The Marjorie Barrick Museum of Art presents “Mourning Songs of Salt and Silt,” an exhibition of memorial cyanotypes by Amy Elkins.
One of the oldest forms of photographic technology, the cyanotype process allows artists to transfer impressions of objects directly onto a surface without the intervention of a camera. The pictures are developed by exposing them to the sun. The chosen object becomes a participant in the process, a drawing tool, a shaper of its own representation. Taking advantage of this uniquely immediate way of producing images, Elkins has used her father’s ashes to make large, enveloping fabric artworks that surround the viewer with constellations of ghostly, speckled blue.
By including natural materials such as ash, salt, sand, and silt, and rinsing her compositions in bodies of natural water, she symbolically and materially reunites her father with the landscape he inhabited throughout his adulthood. His two decades of work in a Californian marine biology lab are represented by her use of the Pacific Ocean, and the days he spent swimming with friends as a young man are manifested through freshwater creeks. The exhibition also includes artifacts from his life.
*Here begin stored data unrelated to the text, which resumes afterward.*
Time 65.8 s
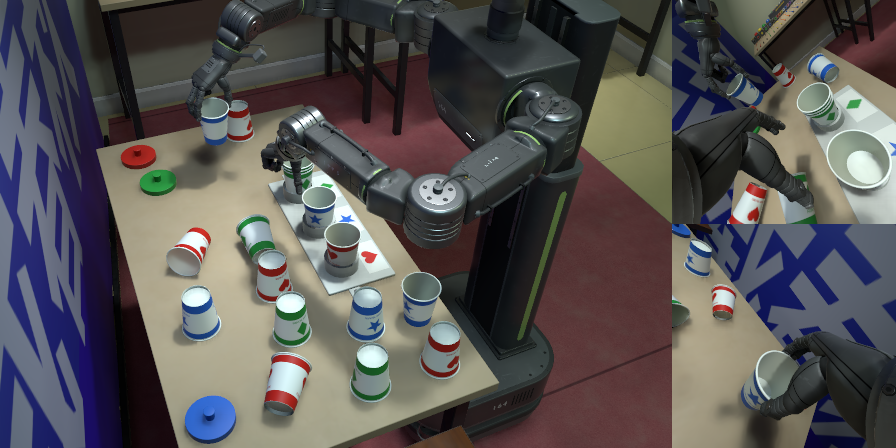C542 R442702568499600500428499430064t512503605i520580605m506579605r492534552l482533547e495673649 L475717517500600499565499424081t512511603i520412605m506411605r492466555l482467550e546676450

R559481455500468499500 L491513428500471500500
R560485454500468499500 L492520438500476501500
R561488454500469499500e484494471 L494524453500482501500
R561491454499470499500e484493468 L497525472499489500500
Bringing an array of elemental forces together into a beautiful whole, Elkins has created unique portraits that hint at the ineffable particularity of a person, the transience of existence, and the ongoing action of posthumous release. Describing the work, she writes—
“Exposed in the sun as a means of holding on. Rinsed in bodies of water as a means of letting go. An action that both safekeeps his ashes and releases them into the natural world.”
“Mourning Songs of Salt and Silt” will be on view from February 20–June 13, 2026. The Museum is open from Tuesday–Saturday, 10 a.m.–5 p.m. Entry is free.